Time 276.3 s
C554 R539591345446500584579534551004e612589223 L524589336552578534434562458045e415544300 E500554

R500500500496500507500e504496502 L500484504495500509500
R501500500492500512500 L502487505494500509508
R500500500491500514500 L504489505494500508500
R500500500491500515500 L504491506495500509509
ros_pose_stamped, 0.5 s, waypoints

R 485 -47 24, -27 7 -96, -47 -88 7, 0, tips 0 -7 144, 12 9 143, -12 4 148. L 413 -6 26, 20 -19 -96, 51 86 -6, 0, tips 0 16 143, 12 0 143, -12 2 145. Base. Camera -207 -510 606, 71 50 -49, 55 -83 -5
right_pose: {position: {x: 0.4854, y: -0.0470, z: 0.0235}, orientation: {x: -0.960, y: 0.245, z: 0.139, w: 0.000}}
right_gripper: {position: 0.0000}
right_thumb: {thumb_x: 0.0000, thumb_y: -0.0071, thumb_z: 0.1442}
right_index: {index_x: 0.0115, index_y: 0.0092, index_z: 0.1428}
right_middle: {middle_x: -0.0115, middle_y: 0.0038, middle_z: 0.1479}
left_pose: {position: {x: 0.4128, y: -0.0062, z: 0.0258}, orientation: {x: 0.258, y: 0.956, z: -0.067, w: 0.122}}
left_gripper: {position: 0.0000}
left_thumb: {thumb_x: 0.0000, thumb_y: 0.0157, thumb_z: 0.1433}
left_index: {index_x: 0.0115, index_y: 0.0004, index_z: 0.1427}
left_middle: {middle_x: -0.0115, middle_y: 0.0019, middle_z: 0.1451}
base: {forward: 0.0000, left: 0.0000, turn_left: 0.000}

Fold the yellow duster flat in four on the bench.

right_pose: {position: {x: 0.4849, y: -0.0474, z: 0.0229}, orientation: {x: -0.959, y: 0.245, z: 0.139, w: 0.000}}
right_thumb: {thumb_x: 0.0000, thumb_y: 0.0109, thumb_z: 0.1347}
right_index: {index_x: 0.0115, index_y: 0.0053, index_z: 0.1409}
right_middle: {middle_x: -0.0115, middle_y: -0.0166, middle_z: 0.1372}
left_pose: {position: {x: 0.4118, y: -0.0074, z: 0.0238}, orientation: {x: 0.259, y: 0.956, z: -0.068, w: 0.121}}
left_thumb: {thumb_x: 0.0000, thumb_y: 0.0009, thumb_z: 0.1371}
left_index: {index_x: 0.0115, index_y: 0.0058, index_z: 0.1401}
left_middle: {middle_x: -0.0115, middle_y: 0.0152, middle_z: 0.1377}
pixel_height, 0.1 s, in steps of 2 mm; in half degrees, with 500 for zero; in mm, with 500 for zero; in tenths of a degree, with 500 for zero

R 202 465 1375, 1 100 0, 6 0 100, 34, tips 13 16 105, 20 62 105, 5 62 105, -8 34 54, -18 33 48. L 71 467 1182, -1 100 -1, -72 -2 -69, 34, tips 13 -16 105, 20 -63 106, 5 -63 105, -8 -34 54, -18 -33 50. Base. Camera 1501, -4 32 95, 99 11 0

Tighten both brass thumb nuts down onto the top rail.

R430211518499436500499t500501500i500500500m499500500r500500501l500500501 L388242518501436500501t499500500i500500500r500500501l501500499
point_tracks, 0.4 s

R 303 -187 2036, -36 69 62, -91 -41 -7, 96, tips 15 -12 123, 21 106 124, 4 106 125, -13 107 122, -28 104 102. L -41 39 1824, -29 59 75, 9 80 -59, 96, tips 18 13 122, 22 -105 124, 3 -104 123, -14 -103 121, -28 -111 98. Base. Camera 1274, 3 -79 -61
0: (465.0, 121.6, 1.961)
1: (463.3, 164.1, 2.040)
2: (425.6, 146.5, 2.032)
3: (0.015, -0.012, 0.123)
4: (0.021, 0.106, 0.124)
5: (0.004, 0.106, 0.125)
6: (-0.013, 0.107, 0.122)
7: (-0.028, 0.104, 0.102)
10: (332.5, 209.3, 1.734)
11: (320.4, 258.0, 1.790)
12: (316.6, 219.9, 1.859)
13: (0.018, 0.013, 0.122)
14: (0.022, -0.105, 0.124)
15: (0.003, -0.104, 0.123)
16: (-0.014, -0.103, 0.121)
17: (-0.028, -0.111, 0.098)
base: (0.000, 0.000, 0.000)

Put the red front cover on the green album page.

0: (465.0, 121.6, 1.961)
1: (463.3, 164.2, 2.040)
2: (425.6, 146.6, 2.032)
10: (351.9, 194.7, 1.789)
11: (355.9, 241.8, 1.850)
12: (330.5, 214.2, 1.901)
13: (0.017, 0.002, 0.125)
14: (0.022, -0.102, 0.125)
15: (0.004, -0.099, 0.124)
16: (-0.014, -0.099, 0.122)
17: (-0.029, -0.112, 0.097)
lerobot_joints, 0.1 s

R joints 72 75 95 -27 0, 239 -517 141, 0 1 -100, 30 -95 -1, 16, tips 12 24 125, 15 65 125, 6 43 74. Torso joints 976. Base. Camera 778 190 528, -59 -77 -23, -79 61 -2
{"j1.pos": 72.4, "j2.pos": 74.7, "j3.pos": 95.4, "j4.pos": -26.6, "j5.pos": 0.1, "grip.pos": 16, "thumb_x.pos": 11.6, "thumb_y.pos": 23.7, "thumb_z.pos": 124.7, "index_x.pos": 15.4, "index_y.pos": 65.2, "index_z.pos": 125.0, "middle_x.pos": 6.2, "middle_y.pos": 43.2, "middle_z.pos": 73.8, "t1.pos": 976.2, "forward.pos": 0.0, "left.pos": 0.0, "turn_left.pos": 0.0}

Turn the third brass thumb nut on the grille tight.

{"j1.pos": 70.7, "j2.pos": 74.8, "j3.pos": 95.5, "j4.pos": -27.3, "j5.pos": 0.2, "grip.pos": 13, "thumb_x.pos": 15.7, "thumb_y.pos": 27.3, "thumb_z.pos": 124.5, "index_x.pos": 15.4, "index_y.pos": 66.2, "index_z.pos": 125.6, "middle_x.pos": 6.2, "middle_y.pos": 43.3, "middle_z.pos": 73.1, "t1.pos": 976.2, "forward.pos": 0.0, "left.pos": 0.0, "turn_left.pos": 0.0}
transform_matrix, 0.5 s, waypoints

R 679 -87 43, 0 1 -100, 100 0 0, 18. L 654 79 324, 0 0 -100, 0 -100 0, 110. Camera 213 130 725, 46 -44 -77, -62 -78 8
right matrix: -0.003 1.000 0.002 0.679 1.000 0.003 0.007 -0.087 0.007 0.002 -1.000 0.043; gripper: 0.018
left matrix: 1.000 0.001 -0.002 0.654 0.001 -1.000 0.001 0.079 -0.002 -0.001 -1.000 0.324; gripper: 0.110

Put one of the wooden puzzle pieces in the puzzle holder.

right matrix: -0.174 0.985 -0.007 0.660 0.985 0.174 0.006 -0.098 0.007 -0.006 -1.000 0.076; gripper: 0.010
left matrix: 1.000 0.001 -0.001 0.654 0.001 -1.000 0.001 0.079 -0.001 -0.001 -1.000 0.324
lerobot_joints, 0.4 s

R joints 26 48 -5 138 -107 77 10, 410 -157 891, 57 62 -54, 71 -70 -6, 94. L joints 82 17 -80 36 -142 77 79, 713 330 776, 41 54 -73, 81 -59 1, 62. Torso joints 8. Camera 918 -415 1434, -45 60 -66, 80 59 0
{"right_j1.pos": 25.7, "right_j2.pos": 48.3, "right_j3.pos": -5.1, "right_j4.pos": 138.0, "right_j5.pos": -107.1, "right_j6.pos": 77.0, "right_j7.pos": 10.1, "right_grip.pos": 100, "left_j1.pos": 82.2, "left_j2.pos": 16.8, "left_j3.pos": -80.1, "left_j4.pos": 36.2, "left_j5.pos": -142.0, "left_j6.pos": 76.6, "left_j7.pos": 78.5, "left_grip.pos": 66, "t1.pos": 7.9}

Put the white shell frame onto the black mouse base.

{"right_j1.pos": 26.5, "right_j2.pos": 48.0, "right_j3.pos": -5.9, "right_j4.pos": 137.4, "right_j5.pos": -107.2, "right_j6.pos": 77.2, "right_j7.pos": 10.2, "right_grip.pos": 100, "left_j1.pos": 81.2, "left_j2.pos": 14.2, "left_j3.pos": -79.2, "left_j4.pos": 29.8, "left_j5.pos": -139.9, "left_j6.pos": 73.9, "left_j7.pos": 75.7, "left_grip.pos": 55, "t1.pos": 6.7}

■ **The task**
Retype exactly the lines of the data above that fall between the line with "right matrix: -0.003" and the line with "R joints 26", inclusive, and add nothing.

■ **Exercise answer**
right matrix: -0.003 1.000 0.002 0.679 1.000 0.003 0.007 -0.087 0.007 0.002 -1.000 0.043; gripper: 0.018
left matrix: 1.000 0.001 -0.002 0.654 0.001 -1.000 0.001 0.079 -0.002 -0.001 -1.000 0.324; gripper: 0.110

Put one of the wooden puzzle pieces in the puzzle holder.

right matrix: -0.174 0.985 -0.007 0.660 0.985 0.174 0.006 -0.098 0.007 -0.006 -1.000 0.076; gripper: 0.010
left matrix: 1.000 0.001 -0.001 0.654 0.001 -1.000 0.001 0.079 -0.001 -0.001 -1.000 0.324
lerobot_joints, 0.4 s

R joints 26 48 -5 138 -107 77 10, 410 -157 891, 57 62 -54, 71 -70 -6, 94. L joints 82 17 -80 36 -142 77 79, 713 330 776, 41 54 -73, 81 -59 1, 62. Torso joints 8. Camera 918 -415 1434, -45 60 -66, 80 59 0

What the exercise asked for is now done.